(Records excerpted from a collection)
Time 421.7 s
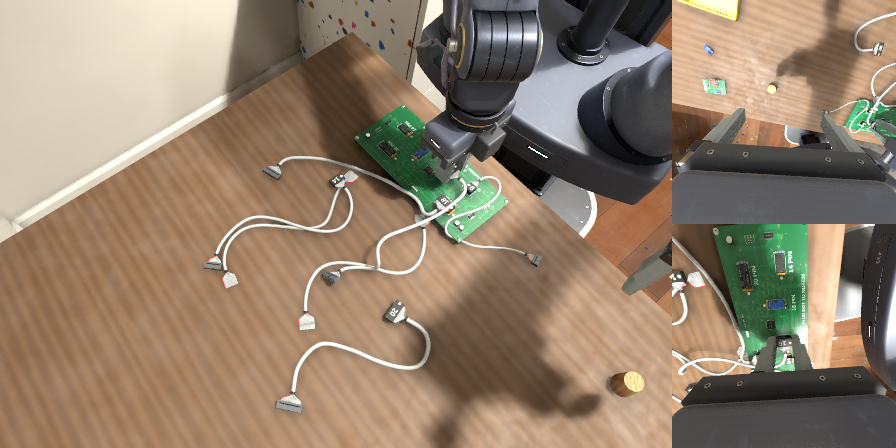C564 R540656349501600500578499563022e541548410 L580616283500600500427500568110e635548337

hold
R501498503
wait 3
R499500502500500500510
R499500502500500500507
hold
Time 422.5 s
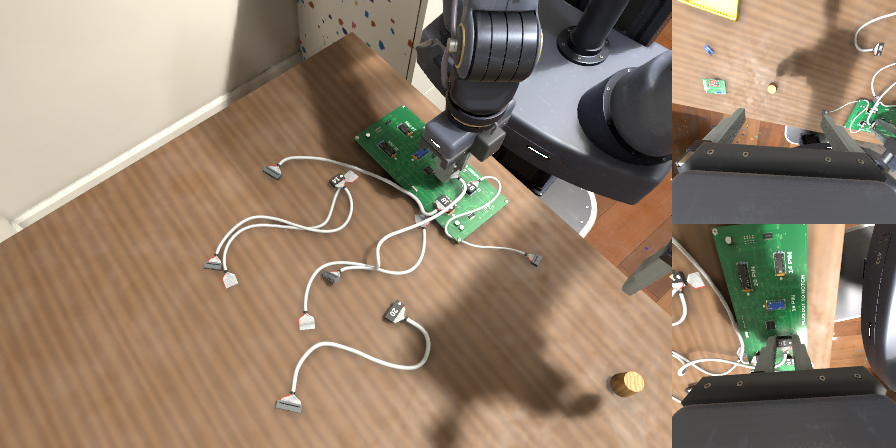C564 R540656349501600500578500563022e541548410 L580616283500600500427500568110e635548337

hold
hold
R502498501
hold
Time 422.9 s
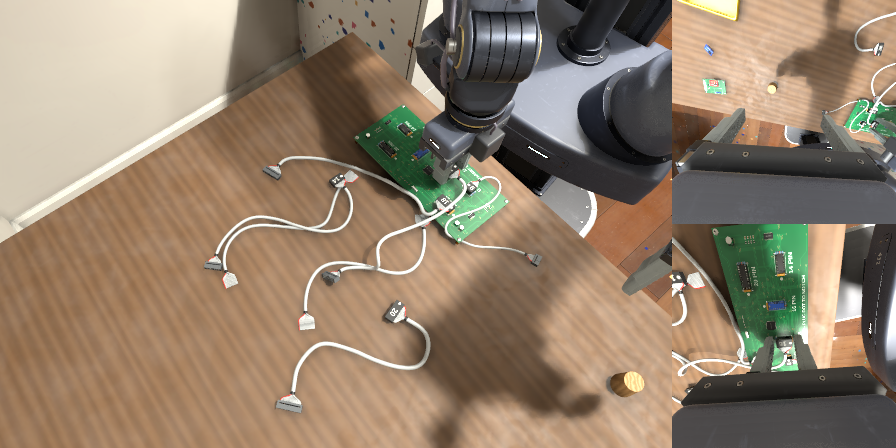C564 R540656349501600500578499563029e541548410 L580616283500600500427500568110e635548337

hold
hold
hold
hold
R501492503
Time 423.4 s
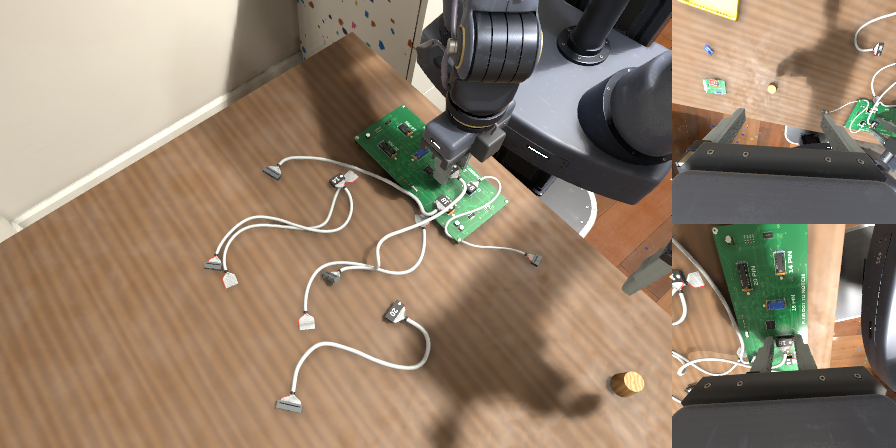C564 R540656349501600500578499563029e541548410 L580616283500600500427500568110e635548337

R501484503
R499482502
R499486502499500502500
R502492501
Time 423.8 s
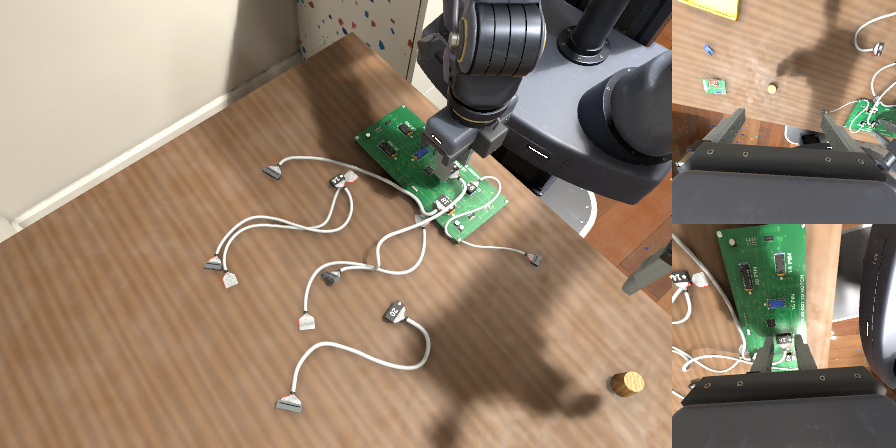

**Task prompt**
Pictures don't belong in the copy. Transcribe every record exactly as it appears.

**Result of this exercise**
Time 421.7 s
C564 R540656349501600500578499563022e541548410 L580616283500600500427500568110e635548337

hold
R501498503
wait 3
R499500502500500500510
R499500502500500500507
hold
Time 422.5 s
C564 R540656349501600500578500563022e541548410 L580616283500600500427500568110e635548337

hold
hold
R502498501
hold
Time 422.9 s
C564 R540656349501600500578499563029e541548410 L580616283500600500427500568110e635548337

hold
hold
hold
hold
R501492503
Time 423.4 s
C564 R540656349501600500578499563029e541548410 L580616283500600500427500568110e635548337

R501484503
R499482502
R499486502499500502500
R502492501
Time 423.8 s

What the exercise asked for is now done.